Our second main theorem is the following.

Theorem 4.3.

If a theory of consciousness implies that inference and prediction data are strictly dependent, then it is either already falsified or empirically unfalsifiable.

Proof. To prove the theorem, it is useful to consider the inference and prediction content of datasets explicitly. The possible pairings that can occur in an experiment are given by

$${\mathcal{O}}_{\hspace{0.17em}\text{exp}\hspace{0.17em}}:=\{(o_i,o_r)\hspace{0.17em}|\hspace{0.17em}o\in \mathcal{O}\}\hspace{0.17em},$$ (11)

where we have again used our notation that o_i denotes the prediction data of o, and similar for o_r. To define the possible pairings that can occur in $\overline{\mathcal{O}}$, we let ${\mathcal{O}}_i$ denote the class of all prediction contents that arise in $\mathcal{O}$, and ${\mathcal{O}}_r$ denote the class of all inference contents that arise in $\mathcal{O}$. The set of all conceivable pairings is then given by

$${\mathcal{O}}_{\text{all}}:=\{(o_i,o_r^{\prime })\hspace{0.17em}|\hspace{0.17em}o\in \mathcal{O},\hspace{0.17em}o\prime \in \mathcal{O}\}$$ (12)

$$=\{(o_i,o_r^{\prime })\hspace{0.17em}|\hspace{0.17em}{o}_i\in {\mathcal{O}}_i,\hspace{0.17em}{o}_r^{\prime }\in {\mathcal{O}}_r\}\hspace{0.17em}.$$ (13)

Crucially, here, o_i and $o_r^{\prime }$ do not have to be part of the same dataset o. Combined with Definition 2.1, we conclude that there is a falsification over $\overline{\mathcal{O}}$ if for some $(o_i,o_r^{\prime })\in {\mathcal{O}}_{\text{all}}$, we have $\text{inf}(o)\notin \text{pred}(o\prime )$, and there is a falsification over $\mathcal{O}$ if for some $(o_i,o_r)\in {\mathcal{O}}_{\hspace{0.17em}\text{exp}\hspace{0.17em}}$, we have $\text{inf}(o)\notin \text{pred}(o)$.
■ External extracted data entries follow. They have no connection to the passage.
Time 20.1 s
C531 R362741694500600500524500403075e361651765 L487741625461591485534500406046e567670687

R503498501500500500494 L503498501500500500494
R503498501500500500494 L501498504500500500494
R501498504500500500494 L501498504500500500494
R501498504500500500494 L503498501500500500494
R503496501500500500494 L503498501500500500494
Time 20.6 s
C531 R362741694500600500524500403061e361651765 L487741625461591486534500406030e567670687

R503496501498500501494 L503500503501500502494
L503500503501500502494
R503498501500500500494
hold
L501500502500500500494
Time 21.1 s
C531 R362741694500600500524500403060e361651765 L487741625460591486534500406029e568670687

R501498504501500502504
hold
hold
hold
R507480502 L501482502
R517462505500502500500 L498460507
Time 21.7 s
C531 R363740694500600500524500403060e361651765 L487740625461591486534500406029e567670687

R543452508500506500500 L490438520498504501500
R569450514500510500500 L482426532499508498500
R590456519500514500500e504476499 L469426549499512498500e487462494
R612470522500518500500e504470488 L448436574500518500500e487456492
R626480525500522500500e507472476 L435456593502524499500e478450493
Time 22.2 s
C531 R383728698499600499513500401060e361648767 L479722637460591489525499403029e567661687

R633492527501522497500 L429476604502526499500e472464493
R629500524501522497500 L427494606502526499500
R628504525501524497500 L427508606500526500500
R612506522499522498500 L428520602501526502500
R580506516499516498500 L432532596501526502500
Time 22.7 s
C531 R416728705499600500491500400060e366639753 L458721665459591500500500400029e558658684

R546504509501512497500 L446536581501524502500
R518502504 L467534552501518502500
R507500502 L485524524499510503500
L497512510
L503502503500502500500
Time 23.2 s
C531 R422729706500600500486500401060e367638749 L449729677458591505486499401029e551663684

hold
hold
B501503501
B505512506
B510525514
Next we show that if inference and prediction data are strictly dependent, then ${\mathcal{O}}_{\text{all}}={\mathcal{O}}_{\hspace{0.17em}\text{exp}\hspace{0.17em}}$ holds. We start with the set ${\mathcal{O}}_{\text{all}}$ as defined in (12). Expanding this definition in words, it reads

$${\mathcal{O}}_{\text{all}}=\{(d_i,d_r)\hspace{0.17em}|\hspace{0.17em}\exists o\in \mathcal{O}\hspace{0.17em}\hspace{0.17em}\text{such}\hspace{0.17em}\hspace{0.17em}\text{that}\hspace{0.17em}\hspace{0.17em}{d}_r=o_r\hspace{0.17em}\hspace{0.17em}\text{and}\hspace{0.17em}\hspace{0.17em}\exists \tilde{o}\in \mathcal{O}\hspace{0.17em}\hspace{0.17em}\text{such}\hspace{0.17em}\hspace{0.17em}\text{that}\hspace{0.17em}\hspace{0.17em}{d}_i={\tilde{o}}_i\}\hspace{0.17em},$$ (14)

where we have symbols d_i and d_r to denote prediction and inference data independently of any dataset o.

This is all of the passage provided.